После убийства Зубова Антон решил встретиться с Сидором – как и бывает в детективах, трупов становилось все больше, но Антону, в отличие от Эркюля Пуаро, Автор не гарантировал личной безопасности. Секретарша Сидора велела прийти завтра в пять: но ни в пять, ни в шесть Сидор в офисе не появился. В полседьмого заехал Альперович, сказал он, небось, в Бункере, поехали туда – и вот они сидят за столиком: Альперович, Антон и немолодой тридцатилетний мужчина в рваной брезентовой куртке и с волосами до плеч, сразу бросившийся к Альперовичу. Мужчину звали Витя – какой-то старый приятель Альперовича. Как живешь, чем занимаешься? Ну, так как-то… штучки делаю. Какие штучки? Ну, штуки я делаю, штуки.
Альперович пил виски, Витя – водку, Антон заказал колу.
– А чего ты в прошлый вторник на Силю не пришел? – спросил Витя.
– Занят был, – ответил Альперович. – Дела, я же говорю.
– Да ты стал совсем цивильный, – сказал Витя. – Помнишь у Умки песню? Типа: «Раньше ты в столовой собирал объедки, раньше ты ходил в разодранной жилетке?»
– Было что-то такое, – наморщился Альперович. – А что Умка?
– Не видел ее давно. Говорят, тоже цивильной стала. А ты, небось, на машине ездишь… волосатых подбираешь?
– Да какие теперь волосатые, – без энтузиазма ответил Альперович. – И шофер мой не любит, когда машину засирают.
– У тебя и шофер есть? Ну, ты даешь! А помнишь, как мы с тобой на третьем курсе циклодол ели?
– А то! В 215-й комнате, в общаге! – вдруг оживился Альперович. – С Маринкой и Петюней!
– И слайды Дали смотрели!
– Ага! Дали… знаешь, я во Флориде был в том году, специально в музей сходил – никакого сравнения. Первый раз – все-таки самый сильный.
– А мне недавно альбом подарили – по-моему, отлично.
Антон впервые видел Дали у той же Насти: кажется, это было, когда они пыхнули третий раз. Первые разы все-таки самые сильные, думает он, запоминаешь надолго. Смотрели Дали, слушали «Битлз» – да, действительно, как эти, с шестнадцатого этажа. Тогда Настя и сказала, что «Lucy in the Sky with Diamonds» – песня про LSD, по первым буквам припева.

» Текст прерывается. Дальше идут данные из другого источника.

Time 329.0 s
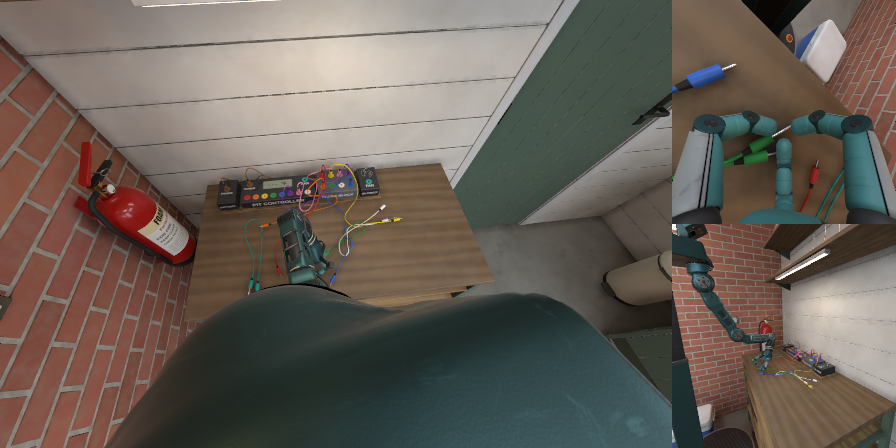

Мол, поэтому ЛСД и называют иногда «люсей». Жалко, что меня Настей зовут, Люсей было бы прикольней. Люся в небесах с алмазами. Что она там, кстати, делала? В школе Антон плохо знал английский, а сейчас про «Битлз» уже совсем неинтересно. При чем тут Люся, зачем ей на небесах алмазы? Может, как символ того, что под кислотой в какой-то момент все начинает сверкать как бриллианты? Или в том смысле, что ЛСД – такая же ценность в мире духа, как алмазы – здесь, на земле?
– Счастливый ты, – сказал Альперович. – Почти не изменился. Силю слушаешь, Дали смотришь, волосы до плеч, колокольчики-то хоть отпорол с клешей? (Витя кивнул.) А у меня жизнь движется так быстро, что чуть замедлюсь – превращусь даже не в реактивный след за самолетом, а в такие слизистые дорожки, как после улиток остаются.
– Читал «Лангольеров» Кинга? – спросил Витя. – Там то же самое. Они, эти лангольеры, съедают вчерашний день.
– Нет, не читал, – покачал головой Альперович. – Я теперь мало читаю. А Кинг – это который «Мертвая зона»?
– Ага, – кивнул Витя, – он самый.
– Как, говоришь, называется? – И Андрей вынул из кармана кожаную записную книжку и золотым «паркером» аккуратно написал на чистой страничке: «лангольеры».
– Прошлое, говоришь, съедают? – переспросил он.
Витя кивнул и, помолчав, добавил:
– А для меня восьмидесятые остались навсегда.